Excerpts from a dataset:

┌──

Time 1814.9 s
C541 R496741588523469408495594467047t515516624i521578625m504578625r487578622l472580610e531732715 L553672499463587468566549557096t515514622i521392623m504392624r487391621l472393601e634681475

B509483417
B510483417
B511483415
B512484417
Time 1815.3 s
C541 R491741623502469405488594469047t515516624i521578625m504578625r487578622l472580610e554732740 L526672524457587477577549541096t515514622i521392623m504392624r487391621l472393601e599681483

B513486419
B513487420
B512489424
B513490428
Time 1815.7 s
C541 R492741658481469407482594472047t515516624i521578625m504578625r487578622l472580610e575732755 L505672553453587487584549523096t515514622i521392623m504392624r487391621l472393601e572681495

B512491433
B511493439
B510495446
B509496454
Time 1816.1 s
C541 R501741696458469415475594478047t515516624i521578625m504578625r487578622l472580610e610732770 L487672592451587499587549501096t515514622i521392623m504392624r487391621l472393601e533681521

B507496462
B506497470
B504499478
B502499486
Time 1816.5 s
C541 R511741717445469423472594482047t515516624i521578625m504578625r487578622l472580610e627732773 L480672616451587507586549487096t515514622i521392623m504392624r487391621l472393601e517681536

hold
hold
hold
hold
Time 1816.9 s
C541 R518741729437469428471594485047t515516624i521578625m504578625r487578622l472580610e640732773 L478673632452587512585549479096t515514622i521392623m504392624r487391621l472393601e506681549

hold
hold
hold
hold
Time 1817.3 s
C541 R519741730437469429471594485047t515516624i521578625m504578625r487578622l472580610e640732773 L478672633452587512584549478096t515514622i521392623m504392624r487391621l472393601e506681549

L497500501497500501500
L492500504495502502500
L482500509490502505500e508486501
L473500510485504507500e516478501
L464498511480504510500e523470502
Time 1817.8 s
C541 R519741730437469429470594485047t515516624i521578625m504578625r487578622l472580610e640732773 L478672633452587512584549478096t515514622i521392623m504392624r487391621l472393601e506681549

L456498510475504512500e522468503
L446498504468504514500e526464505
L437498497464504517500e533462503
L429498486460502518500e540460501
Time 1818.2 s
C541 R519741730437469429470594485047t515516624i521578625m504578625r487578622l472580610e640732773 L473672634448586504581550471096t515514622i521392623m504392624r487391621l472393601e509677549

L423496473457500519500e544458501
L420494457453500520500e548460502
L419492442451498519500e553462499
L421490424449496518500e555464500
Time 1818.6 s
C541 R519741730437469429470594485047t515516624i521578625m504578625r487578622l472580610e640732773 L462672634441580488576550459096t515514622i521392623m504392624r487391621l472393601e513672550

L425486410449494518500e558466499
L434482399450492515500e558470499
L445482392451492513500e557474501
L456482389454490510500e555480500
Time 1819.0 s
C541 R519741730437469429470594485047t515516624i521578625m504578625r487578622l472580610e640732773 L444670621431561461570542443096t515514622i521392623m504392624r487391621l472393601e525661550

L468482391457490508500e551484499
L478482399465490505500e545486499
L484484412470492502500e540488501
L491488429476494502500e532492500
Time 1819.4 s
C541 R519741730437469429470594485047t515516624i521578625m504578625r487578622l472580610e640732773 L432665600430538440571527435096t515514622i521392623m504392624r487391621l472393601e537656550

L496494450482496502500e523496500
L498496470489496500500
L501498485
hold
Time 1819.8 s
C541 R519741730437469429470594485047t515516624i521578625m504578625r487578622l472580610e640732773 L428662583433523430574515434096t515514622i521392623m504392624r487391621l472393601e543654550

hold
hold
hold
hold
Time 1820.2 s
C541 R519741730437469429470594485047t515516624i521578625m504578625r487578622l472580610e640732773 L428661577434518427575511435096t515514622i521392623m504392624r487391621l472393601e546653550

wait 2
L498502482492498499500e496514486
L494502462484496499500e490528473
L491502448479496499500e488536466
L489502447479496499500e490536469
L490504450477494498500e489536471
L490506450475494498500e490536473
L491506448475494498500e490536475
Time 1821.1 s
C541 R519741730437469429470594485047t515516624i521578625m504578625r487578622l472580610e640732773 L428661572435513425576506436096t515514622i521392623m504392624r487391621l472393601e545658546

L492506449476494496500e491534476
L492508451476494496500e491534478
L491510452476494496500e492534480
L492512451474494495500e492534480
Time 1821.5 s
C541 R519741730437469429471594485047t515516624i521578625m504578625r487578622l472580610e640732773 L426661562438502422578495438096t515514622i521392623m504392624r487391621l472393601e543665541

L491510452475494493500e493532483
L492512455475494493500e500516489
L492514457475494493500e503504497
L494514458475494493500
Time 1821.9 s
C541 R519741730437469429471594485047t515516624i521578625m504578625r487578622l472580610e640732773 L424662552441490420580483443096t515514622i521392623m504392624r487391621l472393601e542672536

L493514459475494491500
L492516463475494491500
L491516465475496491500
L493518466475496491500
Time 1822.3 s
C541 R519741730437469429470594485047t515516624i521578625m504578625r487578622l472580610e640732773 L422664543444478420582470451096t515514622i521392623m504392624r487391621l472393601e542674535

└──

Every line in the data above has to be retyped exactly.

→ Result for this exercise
Time 1814.9 s
C541 R496741588523469408495594467047t515516624i521578625m504578625r487578622l472580610e531732715 L553672499463587468566549557096t515514622i521392623m504392624r487391621l472393601e634681475

B509483417
B510483417
B511483415
B512484417
Time 1815.3 s
C541 R491741623502469405488594469047t515516624i521578625m504578625r487578622l472580610e554732740 L526672524457587477577549541096t515514622i521392623m504392624r487391621l472393601e599681483

B513486419
B513487420
B512489424
B513490428
Time 1815.7 s
C541 R492741658481469407482594472047t515516624i521578625m504578625r487578622l472580610e575732755 L505672553453587487584549523096t515514622i521392623m504392624r487391621l472393601e572681495

B512491433
B511493439
B510495446
B509496454
Time 1816.1 s
C541 R501741696458469415475594478047t515516624i521578625m504578625r487578622l472580610e610732770 L487672592451587499587549501096t515514622i521392623m504392624r487391621l472393601e533681521

B507496462
B506497470
B504499478
B502499486
Time 1816.5 s
C541 R511741717445469423472594482047t515516624i521578625m504578625r487578622l472580610e627732773 L480672616451587507586549487096t515514622i521392623m504392624r487391621l472393601e517681536

hold
hold
hold
hold
Time 1816.9 s
C541 R518741729437469428471594485047t515516624i521578625m504578625r487578622l472580610e640732773 L478673632452587512585549479096t515514622i521392623m504392624r487391621l472393601e506681549

hold
hold
hold
hold
Time 1817.3 s
C541 R519741730437469429471594485047t515516624i521578625m504578625r487578622l472580610e640732773 L478672633452587512584549478096t515514622i521392623m504392624r487391621l472393601e506681549

L497500501497500501500
L492500504495502502500
L482500509490502505500e508486501
L473500510485504507500e516478501
L464498511480504510500e523470502
Time 1817.8 s
C541 R519741730437469429470594485047t515516624i521578625m504578625r487578622l472580610e640732773 L478672633452587512584549478096t515514622i521392623m504392624r487391621l472393601e506681549

L456498510475504512500e522468503
L446498504468504514500e526464505
L437498497464504517500e533462503
L429498486460502518500e540460501
Time 1818.2 s
C541 R519741730437469429470594485047t515516624i521578625m504578625r487578622l472580610e640732773 L473672634448586504581550471096t515514622i521392623m504392624r487391621l472393601e509677549

L423496473457500519500e544458501
L420494457453500520500e548460502
L419492442451498519500e553462499
L421490424449496518500e555464500
Time 1818.6 s
C541 R519741730437469429470594485047t515516624i521578625m504578625r487578622l472580610e640732773 L462672634441580488576550459096t515514622i521392623m504392624r487391621l472393601e513672550

L425486410449494518500e558466499
L434482399450492515500e558470499
L445482392451492513500e557474501
L456482389454490510500e555480500
Time 1819.0 s
C541 R519741730437469429470594485047t515516624i521578625m504578625r487578622l472580610e640732773 L444670621431561461570542443096t515514622i521392623m504392624r487391621l472393601e525661550

L468482391457490508500e551484499
L478482399465490505500e545486499
L484484412470492502500e540488501
L491488429476494502500e532492500
Time 1819.4 s
C541 R519741730437469429470594485047t515516624i521578625m504578625r487578622l472580610e640732773 L432665600430538440571527435096t515514622i521392623m504392624r487391621l472393601e537656550

L496494450482496502500e523496500
L498496470489496500500
L501498485
hold
Time 1819.8 s
C541 R519741730437469429470594485047t515516624i521578625m504578625r487578622l472580610e640732773 L428662583433523430574515434096t515514622i521392623m504392624r487391621l472393601e543654550

hold
hold
hold
hold
Time 1820.2 s
C541 R519741730437469429470594485047t515516624i521578625m504578625r487578622l472580610e640732773 L428661577434518427575511435096t515514622i521392623m504392624r487391621l472393601e546653550

wait 2
L498502482492498499500e496514486
L494502462484496499500e490528473
L491502448479496499500e488536466
L489502447479496499500e490536469
L490504450477494498500e489536471
L490506450475494498500e490536473
L491506448475494498500e490536475
Time 1821.1 s
C541 R519741730437469429470594485047t515516624i521578625m504578625r487578622l472580610e640732773 L428661572435513425576506436096t515514622i521392623m504392624r487391621l472393601e545658546

L492506449476494496500e491534476
L492508451476494496500e491534478
L491510452476494496500e492534480
L492512451474494495500e492534480
Time 1821.5 s
C541 R519741730437469429471594485047t515516624i521578625m504578625r487578622l472580610e640732773 L426661562438502422578495438096t515514622i521392623m504392624r487391621l472393601e543665541

L491510452475494493500e493532483
L492512455475494493500e500516489
L492514457475494493500e503504497
L494514458475494493500
Time 1821.9 s
C541 R519741730437469429471594485047t515516624i521578625m504578625r487578622l472580610e640732773 L424662552441490420580483443096t515514622i521392623m504392624r487391621l472393601e542672536

L493514459475494491500
L492516463475494491500
L491516465475496491500
L493518466475496491500
Time 1822.3 s
C541 R519741730437469429470594485047t515516624i521578625m504578625r487578622l472580610e640732773 L422664543444478420582470451096t515514622i521392623m504392624r487391621l472393601e542674535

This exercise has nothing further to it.